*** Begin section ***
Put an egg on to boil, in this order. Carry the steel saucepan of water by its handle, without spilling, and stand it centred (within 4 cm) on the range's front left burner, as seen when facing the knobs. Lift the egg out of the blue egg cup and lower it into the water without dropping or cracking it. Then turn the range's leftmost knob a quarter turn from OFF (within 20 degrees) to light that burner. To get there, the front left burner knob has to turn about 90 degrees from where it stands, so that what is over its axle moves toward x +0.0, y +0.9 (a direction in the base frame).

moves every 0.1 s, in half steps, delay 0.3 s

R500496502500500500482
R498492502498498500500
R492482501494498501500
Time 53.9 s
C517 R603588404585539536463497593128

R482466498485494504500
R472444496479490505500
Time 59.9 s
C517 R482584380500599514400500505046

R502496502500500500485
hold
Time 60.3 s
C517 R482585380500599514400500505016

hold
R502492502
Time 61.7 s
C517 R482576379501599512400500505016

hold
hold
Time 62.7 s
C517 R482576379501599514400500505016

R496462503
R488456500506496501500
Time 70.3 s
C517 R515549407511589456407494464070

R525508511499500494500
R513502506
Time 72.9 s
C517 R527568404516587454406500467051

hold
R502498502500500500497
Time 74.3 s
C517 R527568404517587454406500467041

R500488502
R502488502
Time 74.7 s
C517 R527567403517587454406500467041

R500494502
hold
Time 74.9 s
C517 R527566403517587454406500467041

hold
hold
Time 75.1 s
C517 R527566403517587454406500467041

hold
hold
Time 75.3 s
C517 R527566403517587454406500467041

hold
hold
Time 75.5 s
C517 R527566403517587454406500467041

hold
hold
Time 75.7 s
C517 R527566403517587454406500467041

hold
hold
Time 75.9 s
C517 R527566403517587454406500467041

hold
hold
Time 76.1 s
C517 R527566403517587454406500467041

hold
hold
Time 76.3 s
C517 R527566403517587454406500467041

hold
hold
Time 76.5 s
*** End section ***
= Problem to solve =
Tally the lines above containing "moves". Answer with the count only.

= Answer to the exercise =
2